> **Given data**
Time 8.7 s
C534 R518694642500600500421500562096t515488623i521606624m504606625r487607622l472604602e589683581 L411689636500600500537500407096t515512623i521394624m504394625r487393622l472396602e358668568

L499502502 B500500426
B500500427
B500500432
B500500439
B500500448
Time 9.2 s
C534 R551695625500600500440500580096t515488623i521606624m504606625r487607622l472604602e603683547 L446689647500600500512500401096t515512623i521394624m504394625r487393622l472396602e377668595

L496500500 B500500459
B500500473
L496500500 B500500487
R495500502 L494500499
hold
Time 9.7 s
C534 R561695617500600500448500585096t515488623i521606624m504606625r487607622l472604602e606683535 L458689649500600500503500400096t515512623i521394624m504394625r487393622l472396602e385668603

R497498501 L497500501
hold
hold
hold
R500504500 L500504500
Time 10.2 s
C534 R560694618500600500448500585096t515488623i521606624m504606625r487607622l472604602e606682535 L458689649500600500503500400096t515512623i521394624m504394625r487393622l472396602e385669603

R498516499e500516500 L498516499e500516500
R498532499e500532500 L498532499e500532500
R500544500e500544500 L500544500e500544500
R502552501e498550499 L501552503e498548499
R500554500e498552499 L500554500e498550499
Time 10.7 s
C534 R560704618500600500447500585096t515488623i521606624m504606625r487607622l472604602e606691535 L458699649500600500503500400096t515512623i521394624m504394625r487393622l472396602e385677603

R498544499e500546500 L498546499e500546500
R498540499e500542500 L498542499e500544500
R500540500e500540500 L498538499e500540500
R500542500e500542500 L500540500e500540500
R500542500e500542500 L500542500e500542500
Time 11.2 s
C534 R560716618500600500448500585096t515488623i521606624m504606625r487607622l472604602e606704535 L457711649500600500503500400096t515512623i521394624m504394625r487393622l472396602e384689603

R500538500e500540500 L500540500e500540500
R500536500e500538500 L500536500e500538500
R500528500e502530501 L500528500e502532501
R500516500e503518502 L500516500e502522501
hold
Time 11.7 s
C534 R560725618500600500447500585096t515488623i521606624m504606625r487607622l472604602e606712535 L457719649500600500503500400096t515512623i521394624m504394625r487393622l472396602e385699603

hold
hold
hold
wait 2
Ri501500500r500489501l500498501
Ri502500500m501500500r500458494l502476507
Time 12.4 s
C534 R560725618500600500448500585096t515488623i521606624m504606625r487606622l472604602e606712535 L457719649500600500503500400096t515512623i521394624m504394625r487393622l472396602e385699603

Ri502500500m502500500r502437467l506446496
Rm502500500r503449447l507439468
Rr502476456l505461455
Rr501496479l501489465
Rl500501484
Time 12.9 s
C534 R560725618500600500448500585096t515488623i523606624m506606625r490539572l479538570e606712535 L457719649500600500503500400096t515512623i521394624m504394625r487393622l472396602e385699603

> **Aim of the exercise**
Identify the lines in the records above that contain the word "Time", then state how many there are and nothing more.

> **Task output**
9